Finding someone to hold you accountable will help you to stay on track and keep motivated. Let’s be honest, talking about your goal with someone else makes it more real. And I have to say, it’s such a beautiful thing to have someone support you with your goals and to be a part of someone else’s journey.

But you need a bit of experimenting before you find your ‘person’ and a method that works for you. For me, I text a friend every Saturday on my progress towards get a high paying Data Analyst job. Notice how I’m claiming what I want? There’s a whole different discussion on why we shy away from expressing what we truly want whether that’s in our goals or in our prayers. I could have just written ‘I want a Data Analyst Job’ but that wouldn’t capture by aspiration. In sha Allah, I’ll cover this topic in another post.

My habit breakdown (step three) is 4 hours of studying/ practice everyday (20 hours a week) because I’m learning technical skills. In the three weeks since I’ve started with my buddy, my numbers have fluctuated from 12 to 4 to 7 hours.

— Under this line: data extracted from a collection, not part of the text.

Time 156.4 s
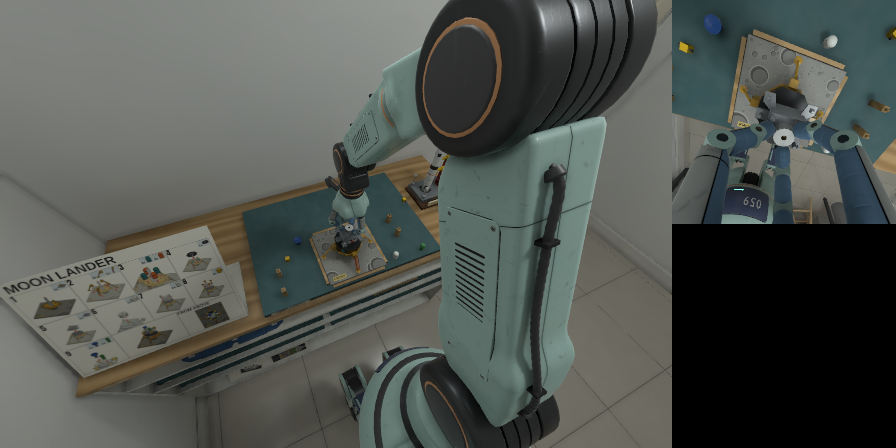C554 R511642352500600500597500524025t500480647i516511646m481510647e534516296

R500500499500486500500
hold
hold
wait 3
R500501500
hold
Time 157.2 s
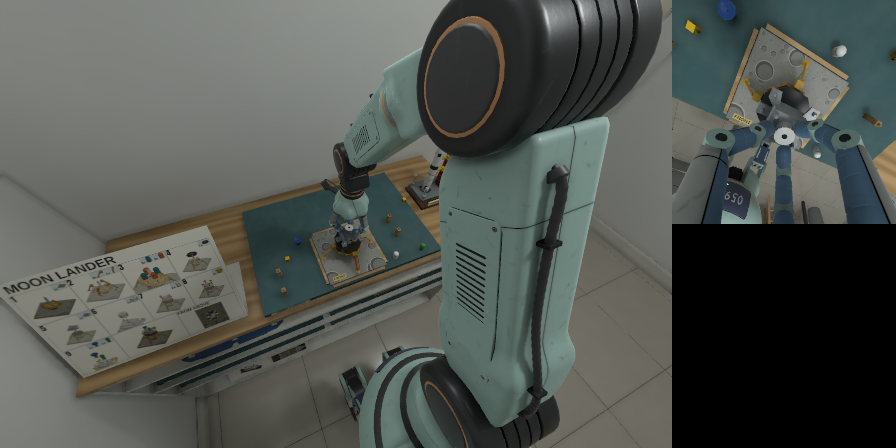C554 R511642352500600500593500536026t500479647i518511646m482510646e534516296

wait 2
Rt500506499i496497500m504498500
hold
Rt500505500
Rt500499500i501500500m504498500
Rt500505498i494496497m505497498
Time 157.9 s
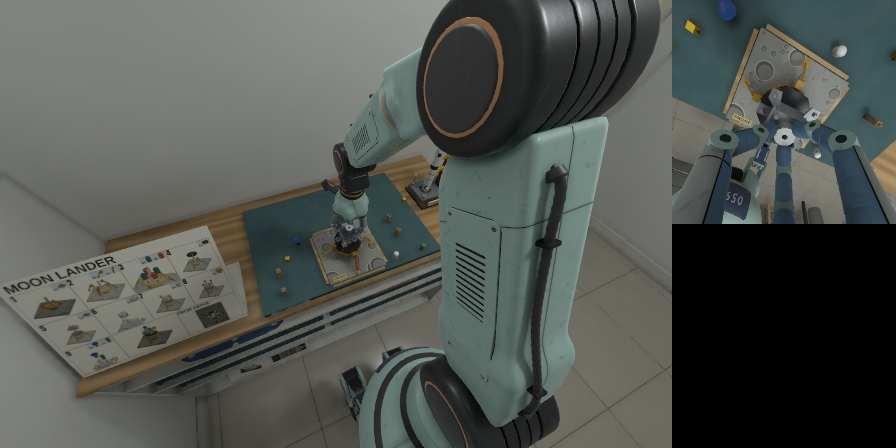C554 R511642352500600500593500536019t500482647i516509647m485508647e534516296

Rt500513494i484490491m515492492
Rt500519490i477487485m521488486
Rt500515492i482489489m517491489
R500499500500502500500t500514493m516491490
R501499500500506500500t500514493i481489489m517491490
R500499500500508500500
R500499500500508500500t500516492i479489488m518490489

But remember my number one tip: “Small puddles eventually turn into an ocean.”

Small progress is still progress and I’m learning and adjusting accordingly.

Honestly, the best advice to cap it all off is to be joyful through the process. Celebrate your wins, make lots of dua and ask Allah swt for his help throughout. Put in effort and don’t be afraid to fail or make mistakes.

May Allah swt make this a blissful year for us all Ameen.

I pray that you benefited from this post and I would love to hear your thoughts in the comment section. How do you approach goal setting? What are your goals for 2021?